Роберт вернулся в кресло.
— У меня кабинет обыскали, на работе.
— Обыскали? Ты уверен?
— Сегодня утром я забежал на работу забрать кое-какие заметки. Я несколько дней вообще не заходил в кабинет и поэтому точно не знаю, когда именно это случилось. Но там кто-то был, точно. Вещи — не на местах. Совсем чуть-чуть передвинуты, но я-то знаю.
— Что-нибудь пропало?
— Нет, там в столе, в ящике, было немного денег, их не тронули.
— А что тогда там искали?
— Понятия не имею. — Роберт залпом допил бренди. — Чарльз, не плеснешь еще малость старому приятелю?
— Ты погоди, не психуй! — Кинг передал ему бутылку. — Может быть, все не так страшно. Вот ко мне в кабинет люди целый день ходят, туда-сюда, прямо вокзал какой-то, Сент-Панкрас.[5] Может быть, кто-нибудь просто искал нужную ему книгу.
— Нет, Чарльз, они обшарили весь стол и все папки.
— Тогда, наверное, администрация университета или факультетские шпики решили проверить, как у тебя дела — вроде как плановая проверка, так частенько делают. У тебя же там не было ничего такого?
— Но мне страшно, Чарльз. Если тебя в чем-то подозревают, значит, ты уже наполовину виновен, сам знаешь.
— Даже если и так, у тебя же там не было ничего такого, чтобы к тебе прикопались, верно?

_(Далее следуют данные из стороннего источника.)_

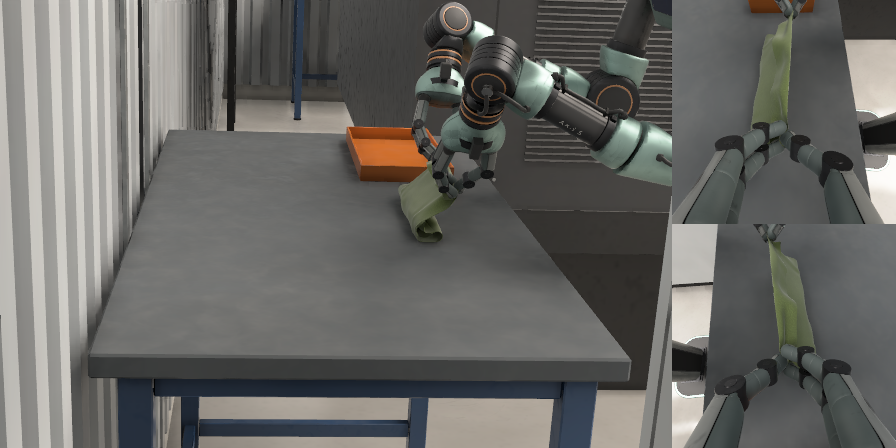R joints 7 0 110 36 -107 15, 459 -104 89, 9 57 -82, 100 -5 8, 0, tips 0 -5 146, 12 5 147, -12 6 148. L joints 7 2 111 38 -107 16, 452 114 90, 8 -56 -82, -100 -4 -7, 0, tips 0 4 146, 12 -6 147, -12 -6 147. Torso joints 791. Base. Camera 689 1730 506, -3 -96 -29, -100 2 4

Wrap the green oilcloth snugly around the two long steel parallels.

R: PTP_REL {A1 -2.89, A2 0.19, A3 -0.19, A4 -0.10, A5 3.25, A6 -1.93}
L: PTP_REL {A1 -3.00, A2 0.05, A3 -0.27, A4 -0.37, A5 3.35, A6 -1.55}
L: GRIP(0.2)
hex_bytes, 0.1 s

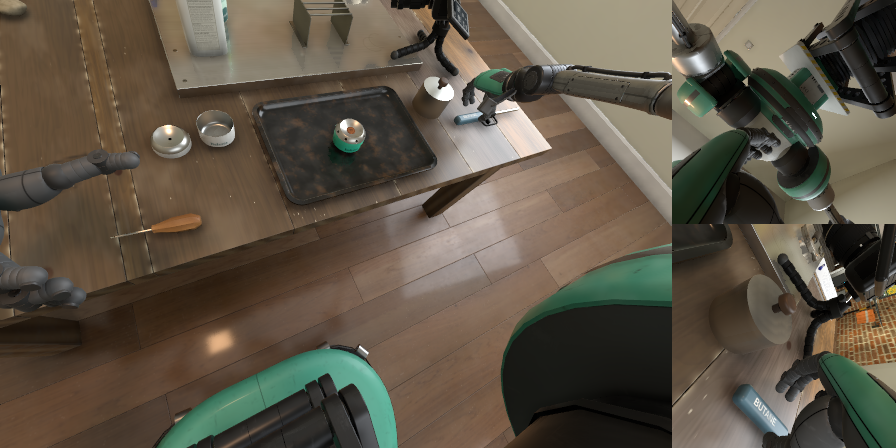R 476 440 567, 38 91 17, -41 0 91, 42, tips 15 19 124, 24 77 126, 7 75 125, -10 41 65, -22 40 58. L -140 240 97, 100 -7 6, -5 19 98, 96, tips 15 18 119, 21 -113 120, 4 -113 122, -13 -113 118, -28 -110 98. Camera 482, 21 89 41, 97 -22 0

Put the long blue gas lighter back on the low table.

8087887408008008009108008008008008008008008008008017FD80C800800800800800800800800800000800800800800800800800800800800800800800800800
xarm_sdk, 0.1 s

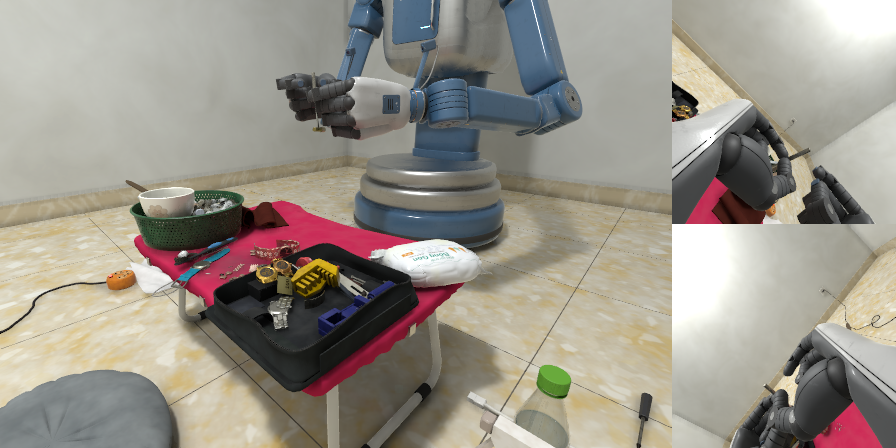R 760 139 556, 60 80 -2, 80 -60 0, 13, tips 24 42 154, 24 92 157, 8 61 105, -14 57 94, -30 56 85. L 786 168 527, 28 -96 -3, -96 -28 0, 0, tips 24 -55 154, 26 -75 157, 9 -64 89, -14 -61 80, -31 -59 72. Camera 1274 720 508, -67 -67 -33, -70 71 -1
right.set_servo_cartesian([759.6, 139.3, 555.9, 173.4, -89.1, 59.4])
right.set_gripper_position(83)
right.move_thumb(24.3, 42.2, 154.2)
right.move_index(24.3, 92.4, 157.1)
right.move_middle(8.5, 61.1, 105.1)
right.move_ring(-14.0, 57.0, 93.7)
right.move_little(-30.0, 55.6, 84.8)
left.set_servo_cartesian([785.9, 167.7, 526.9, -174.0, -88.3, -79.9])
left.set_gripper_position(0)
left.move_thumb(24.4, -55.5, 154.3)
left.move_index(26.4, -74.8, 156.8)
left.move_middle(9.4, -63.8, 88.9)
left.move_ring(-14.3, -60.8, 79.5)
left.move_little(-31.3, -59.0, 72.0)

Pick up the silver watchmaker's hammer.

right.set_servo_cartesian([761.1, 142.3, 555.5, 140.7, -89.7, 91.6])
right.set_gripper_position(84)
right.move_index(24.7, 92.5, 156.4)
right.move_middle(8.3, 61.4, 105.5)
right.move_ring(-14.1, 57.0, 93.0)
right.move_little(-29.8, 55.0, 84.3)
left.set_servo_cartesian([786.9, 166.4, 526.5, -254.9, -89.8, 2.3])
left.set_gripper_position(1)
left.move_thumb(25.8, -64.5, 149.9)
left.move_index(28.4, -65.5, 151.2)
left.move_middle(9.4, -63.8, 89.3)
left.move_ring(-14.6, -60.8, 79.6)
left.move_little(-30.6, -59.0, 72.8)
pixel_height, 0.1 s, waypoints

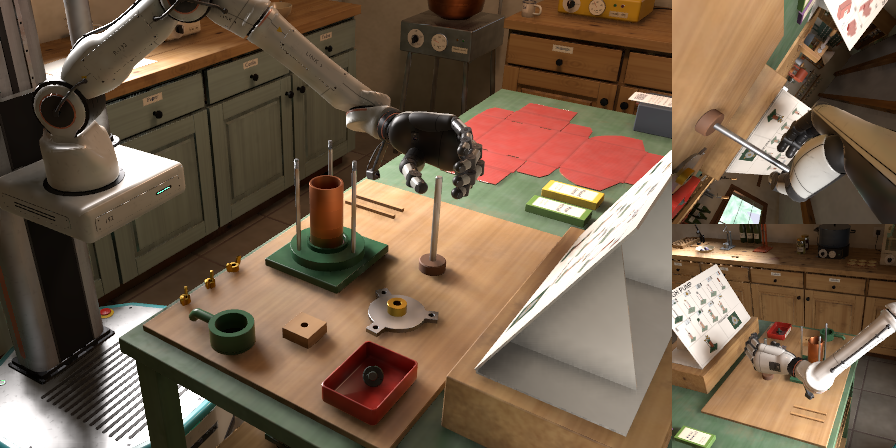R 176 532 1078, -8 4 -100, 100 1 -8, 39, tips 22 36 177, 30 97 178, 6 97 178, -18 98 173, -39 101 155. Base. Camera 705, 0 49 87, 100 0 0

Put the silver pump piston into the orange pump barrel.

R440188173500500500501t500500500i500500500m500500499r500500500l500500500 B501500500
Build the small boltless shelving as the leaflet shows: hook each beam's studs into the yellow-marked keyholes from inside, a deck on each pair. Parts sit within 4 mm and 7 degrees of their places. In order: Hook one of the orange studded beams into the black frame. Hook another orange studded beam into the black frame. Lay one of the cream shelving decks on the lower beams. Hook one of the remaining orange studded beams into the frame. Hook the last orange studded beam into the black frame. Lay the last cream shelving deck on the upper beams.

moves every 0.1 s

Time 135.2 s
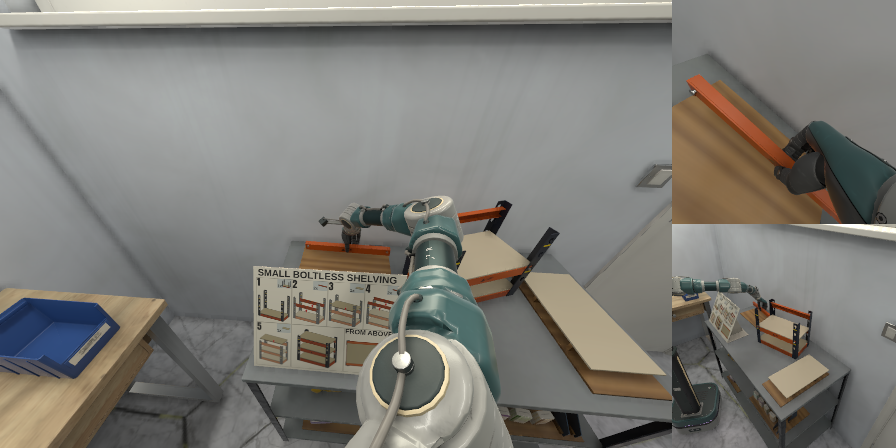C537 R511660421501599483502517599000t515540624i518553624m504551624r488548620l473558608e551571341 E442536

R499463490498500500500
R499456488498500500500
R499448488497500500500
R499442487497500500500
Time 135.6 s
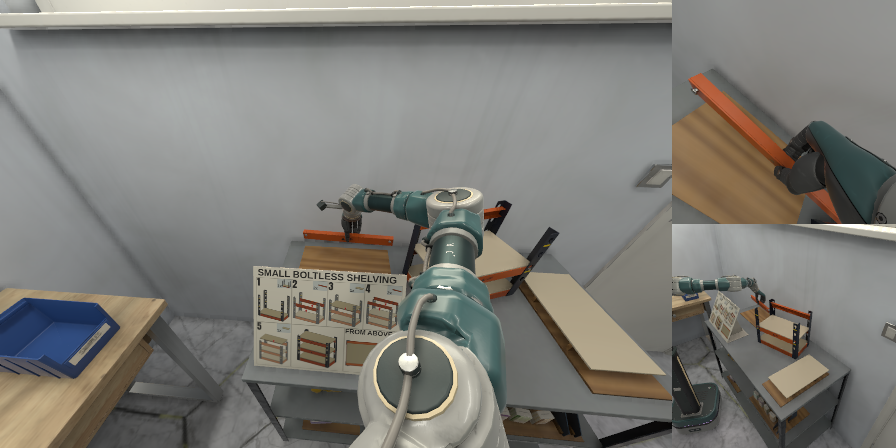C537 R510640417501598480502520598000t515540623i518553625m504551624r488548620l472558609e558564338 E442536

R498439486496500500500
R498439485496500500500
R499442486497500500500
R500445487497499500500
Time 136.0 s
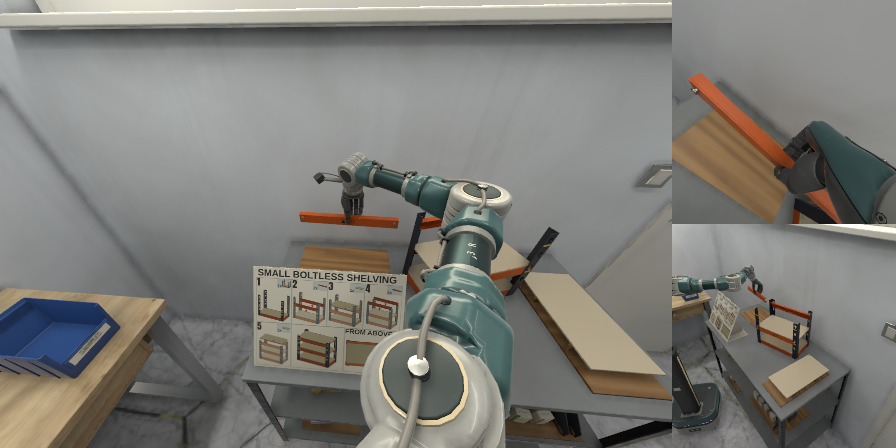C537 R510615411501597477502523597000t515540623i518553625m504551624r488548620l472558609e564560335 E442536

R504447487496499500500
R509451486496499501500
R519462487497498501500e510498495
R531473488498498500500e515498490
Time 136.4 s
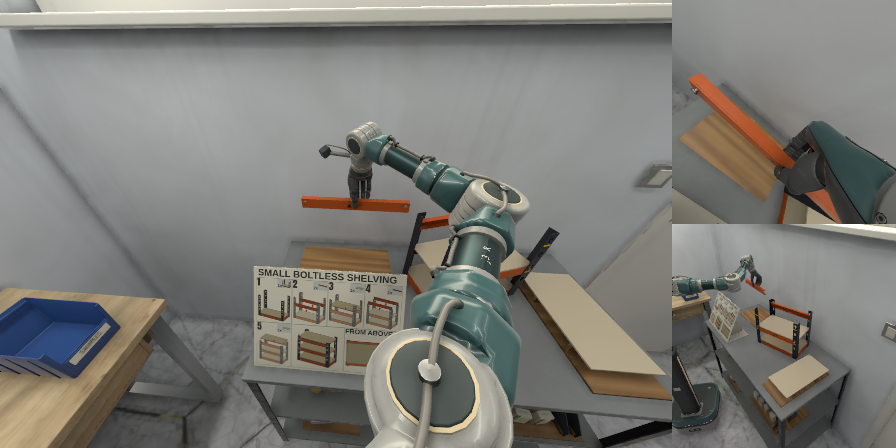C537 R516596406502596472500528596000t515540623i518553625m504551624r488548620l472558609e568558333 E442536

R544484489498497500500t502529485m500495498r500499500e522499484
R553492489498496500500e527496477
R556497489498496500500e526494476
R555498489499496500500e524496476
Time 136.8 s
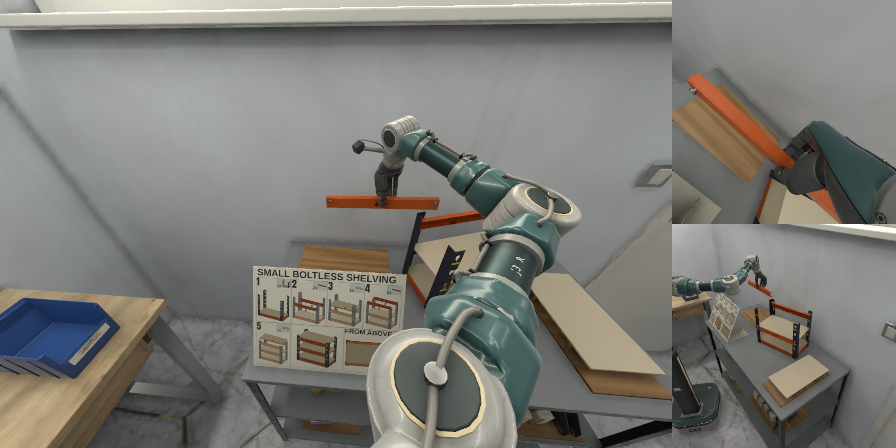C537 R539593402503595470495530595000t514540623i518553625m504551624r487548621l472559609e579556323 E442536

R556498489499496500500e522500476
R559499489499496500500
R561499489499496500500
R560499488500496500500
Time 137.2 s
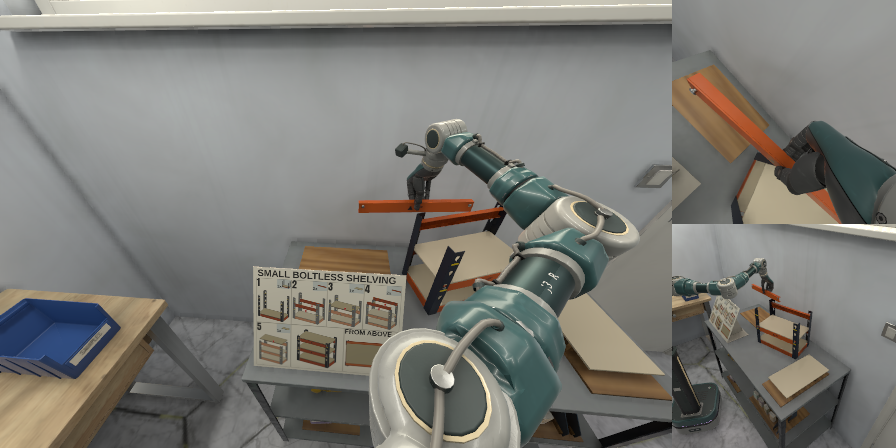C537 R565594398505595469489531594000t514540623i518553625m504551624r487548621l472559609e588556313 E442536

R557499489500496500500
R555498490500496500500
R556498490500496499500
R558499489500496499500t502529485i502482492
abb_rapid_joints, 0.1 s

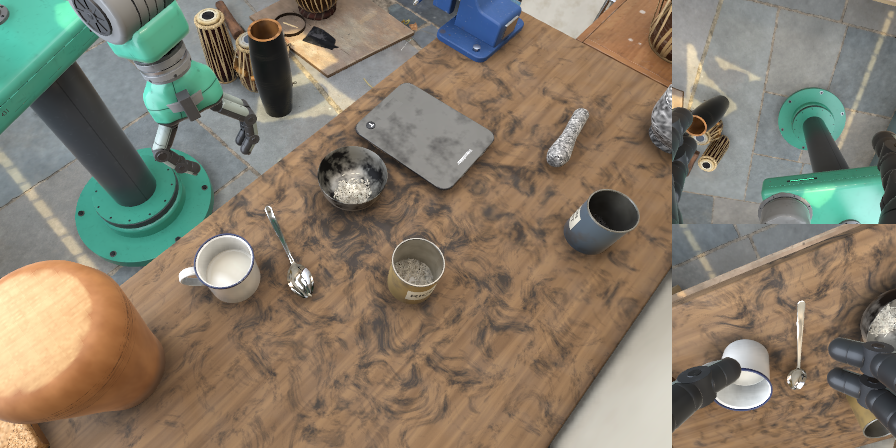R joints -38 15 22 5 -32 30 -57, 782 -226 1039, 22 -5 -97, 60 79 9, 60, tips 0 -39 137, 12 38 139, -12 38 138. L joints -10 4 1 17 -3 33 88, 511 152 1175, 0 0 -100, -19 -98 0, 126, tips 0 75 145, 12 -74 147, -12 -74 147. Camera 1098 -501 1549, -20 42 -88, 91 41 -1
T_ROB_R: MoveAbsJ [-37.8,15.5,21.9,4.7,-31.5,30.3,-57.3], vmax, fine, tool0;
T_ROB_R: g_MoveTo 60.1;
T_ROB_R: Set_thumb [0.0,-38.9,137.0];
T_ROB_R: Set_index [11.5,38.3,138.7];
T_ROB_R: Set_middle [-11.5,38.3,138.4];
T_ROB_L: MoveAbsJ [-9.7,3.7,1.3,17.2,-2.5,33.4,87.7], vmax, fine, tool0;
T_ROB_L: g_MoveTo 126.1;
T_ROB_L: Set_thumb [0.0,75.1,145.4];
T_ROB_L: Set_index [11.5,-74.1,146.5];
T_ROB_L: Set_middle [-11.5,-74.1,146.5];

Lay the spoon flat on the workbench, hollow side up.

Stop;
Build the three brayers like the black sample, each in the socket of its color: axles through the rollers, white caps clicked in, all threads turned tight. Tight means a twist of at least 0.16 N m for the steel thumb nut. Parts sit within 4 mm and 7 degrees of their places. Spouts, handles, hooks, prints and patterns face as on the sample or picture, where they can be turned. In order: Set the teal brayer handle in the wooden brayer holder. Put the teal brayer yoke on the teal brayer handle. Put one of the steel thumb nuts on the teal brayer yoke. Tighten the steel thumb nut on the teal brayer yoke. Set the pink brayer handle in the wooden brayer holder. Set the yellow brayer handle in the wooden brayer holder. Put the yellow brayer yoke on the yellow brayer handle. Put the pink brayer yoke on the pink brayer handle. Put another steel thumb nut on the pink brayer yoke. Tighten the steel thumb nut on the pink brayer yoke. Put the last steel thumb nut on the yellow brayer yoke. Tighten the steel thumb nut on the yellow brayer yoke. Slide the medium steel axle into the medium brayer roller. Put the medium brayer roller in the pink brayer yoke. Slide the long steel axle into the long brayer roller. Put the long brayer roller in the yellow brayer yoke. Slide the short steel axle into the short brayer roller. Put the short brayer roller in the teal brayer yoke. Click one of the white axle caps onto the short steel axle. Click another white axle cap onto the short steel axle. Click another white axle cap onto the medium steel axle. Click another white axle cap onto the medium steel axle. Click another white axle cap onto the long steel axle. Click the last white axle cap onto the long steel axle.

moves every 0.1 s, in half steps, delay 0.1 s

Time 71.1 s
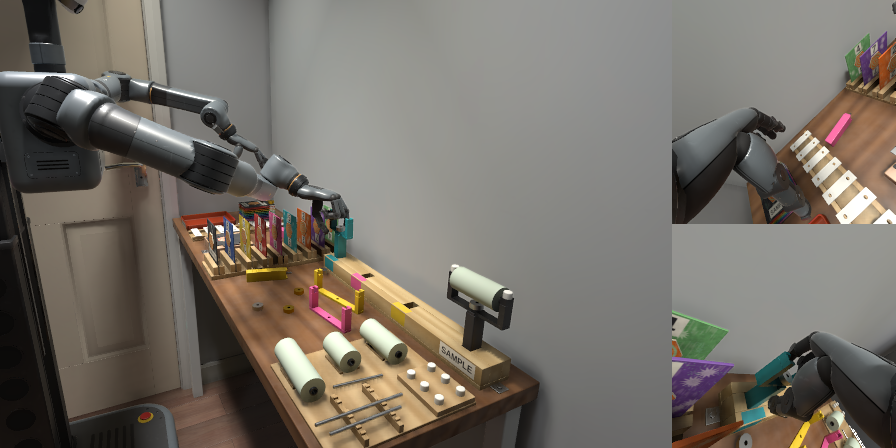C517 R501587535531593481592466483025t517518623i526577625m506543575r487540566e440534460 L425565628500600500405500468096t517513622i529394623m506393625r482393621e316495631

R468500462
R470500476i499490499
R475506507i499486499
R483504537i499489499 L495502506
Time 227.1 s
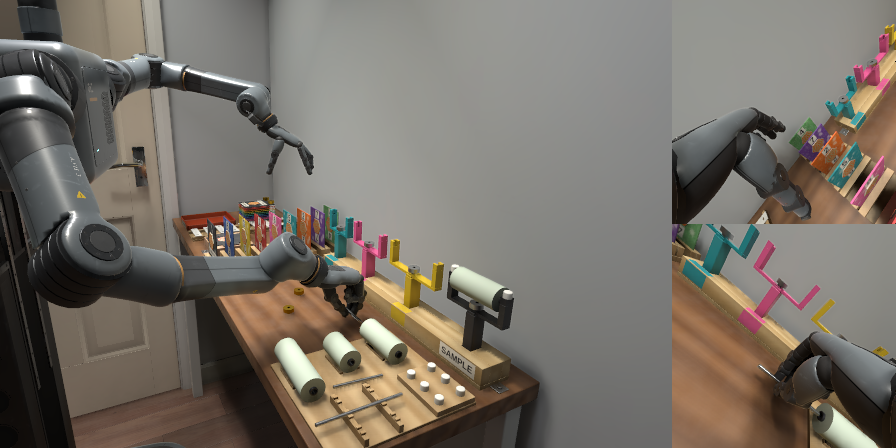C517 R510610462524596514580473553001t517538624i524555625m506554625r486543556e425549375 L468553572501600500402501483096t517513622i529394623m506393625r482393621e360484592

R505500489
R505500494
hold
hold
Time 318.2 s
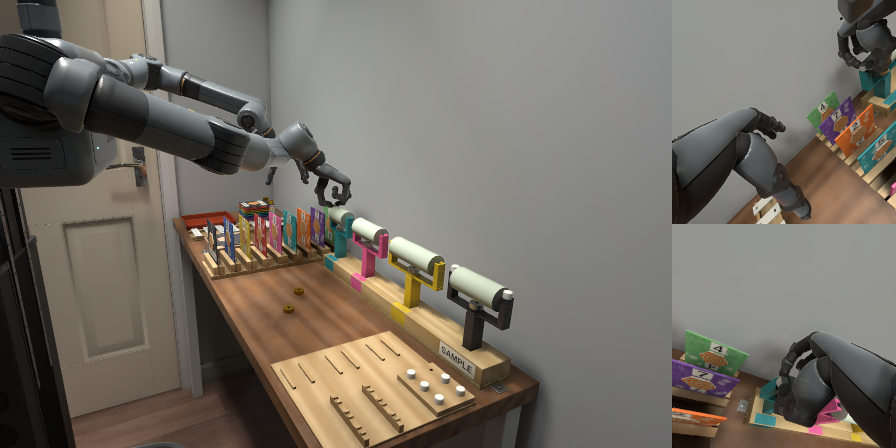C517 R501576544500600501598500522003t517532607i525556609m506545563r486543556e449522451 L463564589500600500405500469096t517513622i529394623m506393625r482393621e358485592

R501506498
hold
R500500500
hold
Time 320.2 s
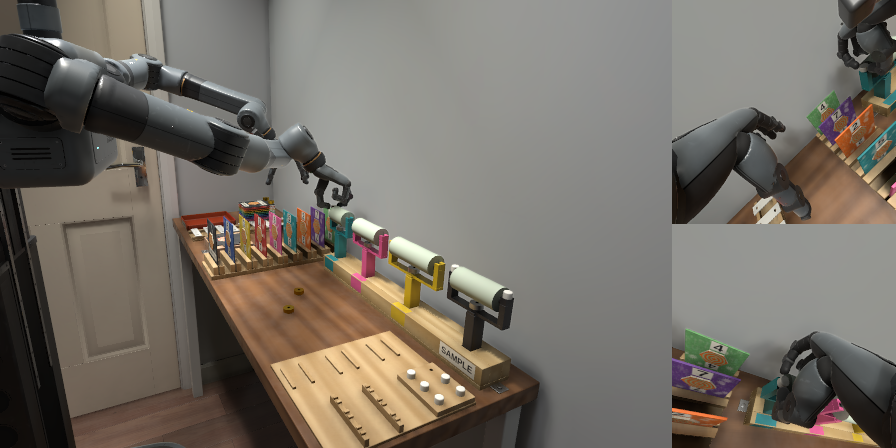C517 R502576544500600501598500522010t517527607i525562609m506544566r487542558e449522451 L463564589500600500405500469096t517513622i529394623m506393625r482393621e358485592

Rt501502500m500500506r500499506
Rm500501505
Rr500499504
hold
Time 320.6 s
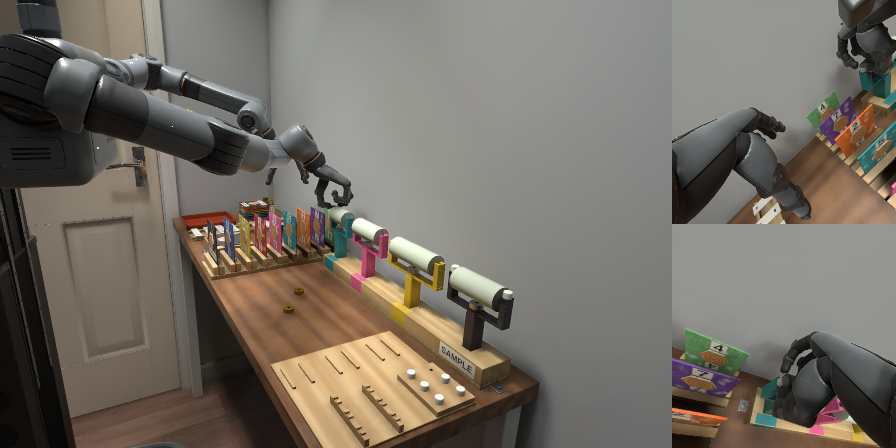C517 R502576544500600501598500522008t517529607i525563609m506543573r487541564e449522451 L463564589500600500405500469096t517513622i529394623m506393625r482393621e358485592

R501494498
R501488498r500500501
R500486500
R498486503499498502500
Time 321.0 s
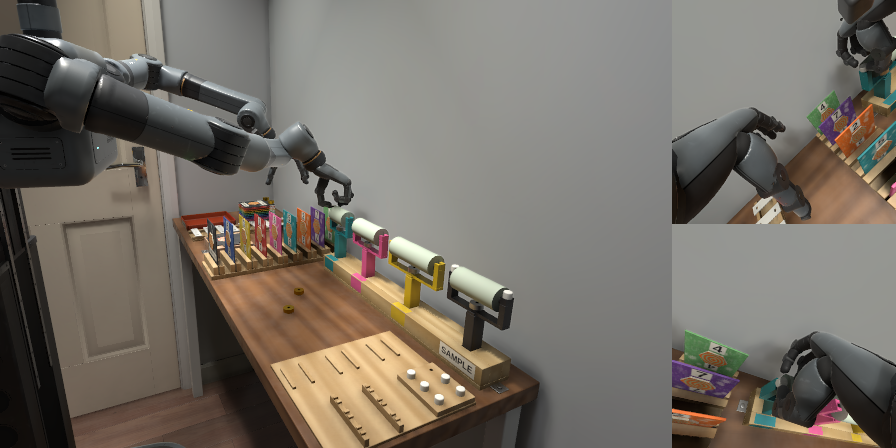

— Не знаю. — Роберт сделал еще один маленький глоток, поднялся и медленно подошел к окну, напряженно о чем-то думая. Наконец он обернулся к Чарльзу и посмотрел ему прямо в глаза: — Только между нами!
— Конечно.
— Пару месяцев назад меня назвали в числе кандидатов, чтобы написать книгу. Научно-исследовательская работа по истории революции. Официальная версия.
— Ого, поздравляю! Вот уж не думал, что ты когда-нибудь станешь «официальным» историком.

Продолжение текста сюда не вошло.